Commissioners rarely tip their hand on rezoning requests, but Andy Herod and Sharyn Dickerson, who represent the Eastside, are flat-out refusing to vote for it. In particular, they cited Aldi’s request to rezone residential property and encroach on the Green Acres/Crestwood subdivision.
“There is plenty of land on the Eastside that is already appropriately zoned for such a store and is arguably a better fit,” Dickerson said at the June 16 agenda-setting meeting, reading a statement on behalf of herself and Herod.
The Eastside already has several vacant big boxes, and if Aldi should build a store and go out of business, the area will be left with yet another empty storefront, she said.
In addition, the store would bring another 2,000 vehicles per day through the busy intersection. “Something that would generate less traffic would be a far better fit for that location,” Dickerson said, such as a medical or dental office, a restaurant or a bookstore. The new University of Georgia veterinary hospital on College Station Road could raise property values, leading to increased interest in the parcel, she said.
Planning commissioners unanimously recommended approving Aldi’s plan. Their reasoning was that someone else could build something worse under the existing zoning—logic that Dickerson rejected. “I don’t think we need to make decisions on community planning based out of fear,” she said, and she added that the Eastside wants investment and jobs, but those who want eastsiders’ business should be willing to work with neighbors.
The days of ward courtesy (when commissioners would follow the district representative’s lead on zoning matters) are long gone, but several other commissioners said they share Dickerson’s concerns.
Boulevard Woods: Construction is underway on this pocket park on Barber Street where Boulevard dead-ends, and it’s expected to be completed in about three months. Crosswalks have already been installed in front of the park. It’s being built with funds raised from the community and volunteer labor on ACC-owned property.
A Solid Choice: Waste Reduction Administrator (aka recycling czar) Suki Janssen has been appointed director of the ACC Solid Waste Department, replacing the retired Jim Corley (for whom life must have lost all meaning when his nemesis, Commissioner Doug Lowry, lost his re-election bid last year). As interim director, Janssen oversaw the rollout of robotic garbage trucks and changes to the leaf-and-limb pickup program. “I can absolutely tell you she’s proven herself,” Manager Alan Reddish said.

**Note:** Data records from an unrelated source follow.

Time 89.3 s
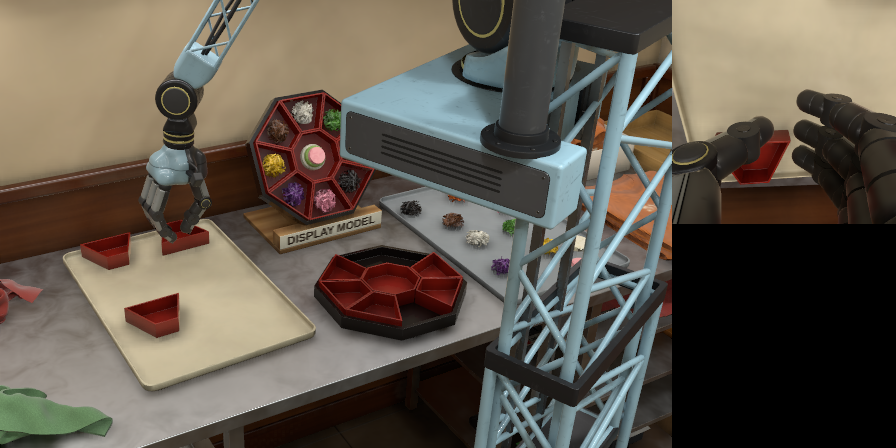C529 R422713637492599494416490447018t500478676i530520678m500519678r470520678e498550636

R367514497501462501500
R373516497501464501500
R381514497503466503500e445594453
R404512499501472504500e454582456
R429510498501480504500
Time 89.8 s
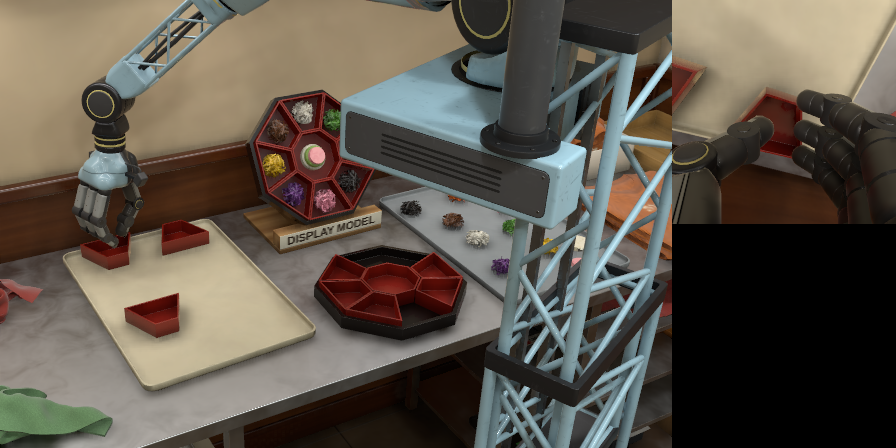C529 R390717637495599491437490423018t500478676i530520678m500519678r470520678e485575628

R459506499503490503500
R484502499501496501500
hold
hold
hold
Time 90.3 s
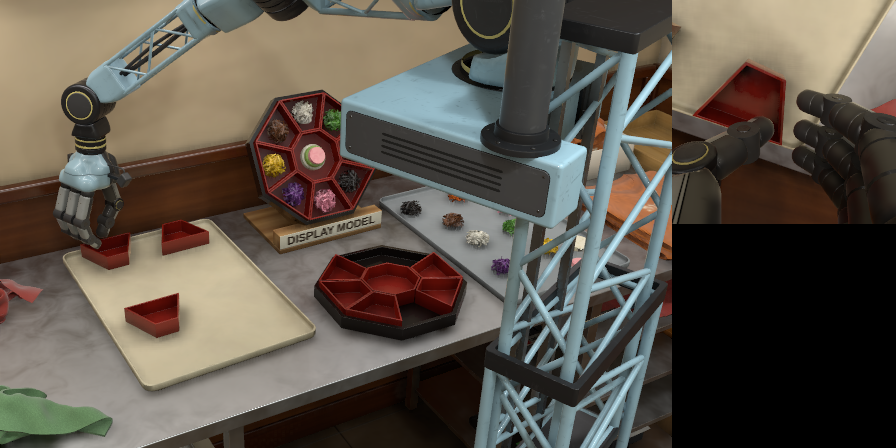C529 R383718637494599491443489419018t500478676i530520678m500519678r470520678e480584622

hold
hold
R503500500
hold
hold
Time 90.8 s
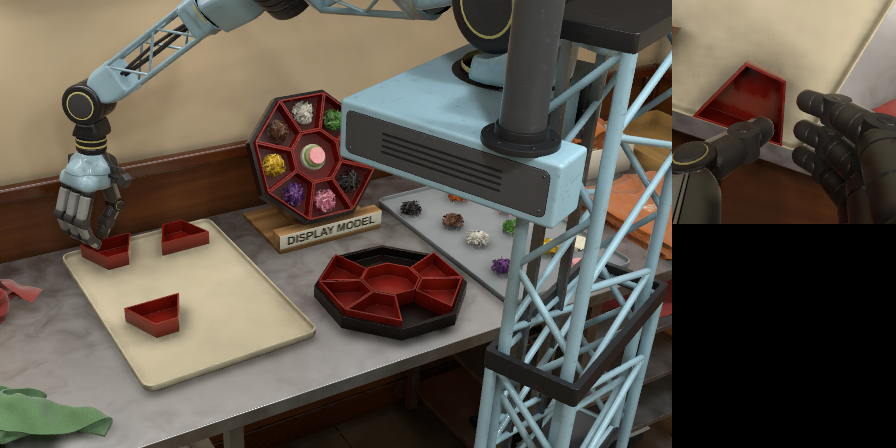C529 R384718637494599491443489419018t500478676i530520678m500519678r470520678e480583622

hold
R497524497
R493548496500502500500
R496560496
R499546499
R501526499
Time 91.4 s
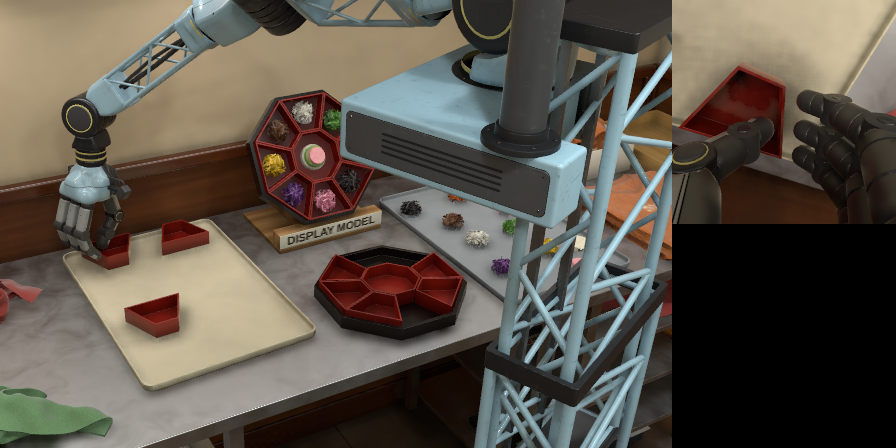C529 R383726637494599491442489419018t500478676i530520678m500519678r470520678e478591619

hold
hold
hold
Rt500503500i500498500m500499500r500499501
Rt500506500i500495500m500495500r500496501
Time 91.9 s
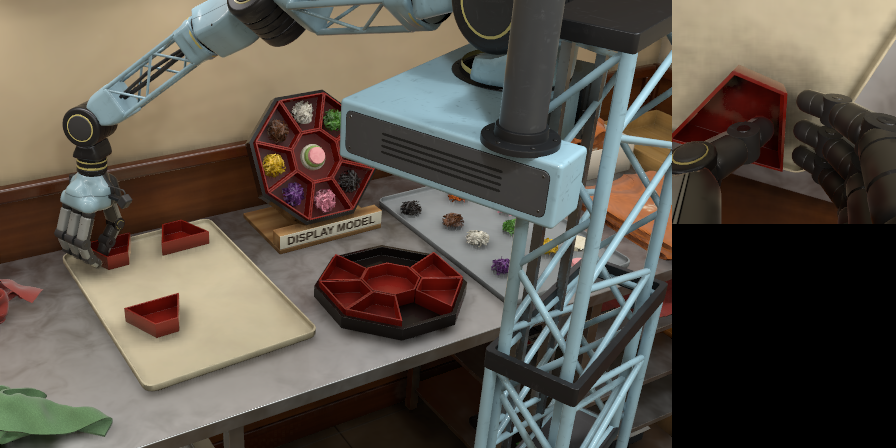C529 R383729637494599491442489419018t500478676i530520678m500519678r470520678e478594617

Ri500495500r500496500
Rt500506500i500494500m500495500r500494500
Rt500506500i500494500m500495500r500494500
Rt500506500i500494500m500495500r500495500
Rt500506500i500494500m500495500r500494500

Media Matters: It’s been a rough few weeks for our friends and competitors at the Athens Banner-Herald. First the paper made a couple of egregious spelling errors in a headline both online and in print—not that Flagpole has never made a mistake, but these were particularly cringeworthy. (We’re told the person responsible has been fired.)
Then the website erroneously reported that the sun had exploded, and the subsequent correction went viral. The official word was that the ABH was “the victim of on online miscue,” which could mean anything. Were they hacked? Was it a joke? Did someone screw up? (It was the former, supposedly. Call me cynical, but I wouldn’t put it past a few folks over there to do something like this on purpose for the clicks.)
After all those lulz, the paper redeemed itself with some old-fashioned standing up for the First Amendment, fighting Judge Patrick Haggard’s gag order prohibiting any reporting on jury selection for the Jamie Hood trial, which is unconstitutional prior restraint. While District Attorney Ken Mauldin led the way and the daily’s publisher had to be shamed into action, the ABH was preparing its own motion when Haggard lifted the most egregious parts of the order.
Last month, veteran newspaperman Ed Morales took over at the Banner-Herald in the newly created positions of editor-in-chief and director of content. Morales was formerly the copy desk chief and until 2013 served as editorial advisor at The Red & Black. (He’s also—full disclosure—married to Flagpole contributor Kristen Morales.)
Meanwhile, his old job at the college paper will be filled, starting in August, by Atlanta magazine editor and Grady College instructor Rebecca Burns.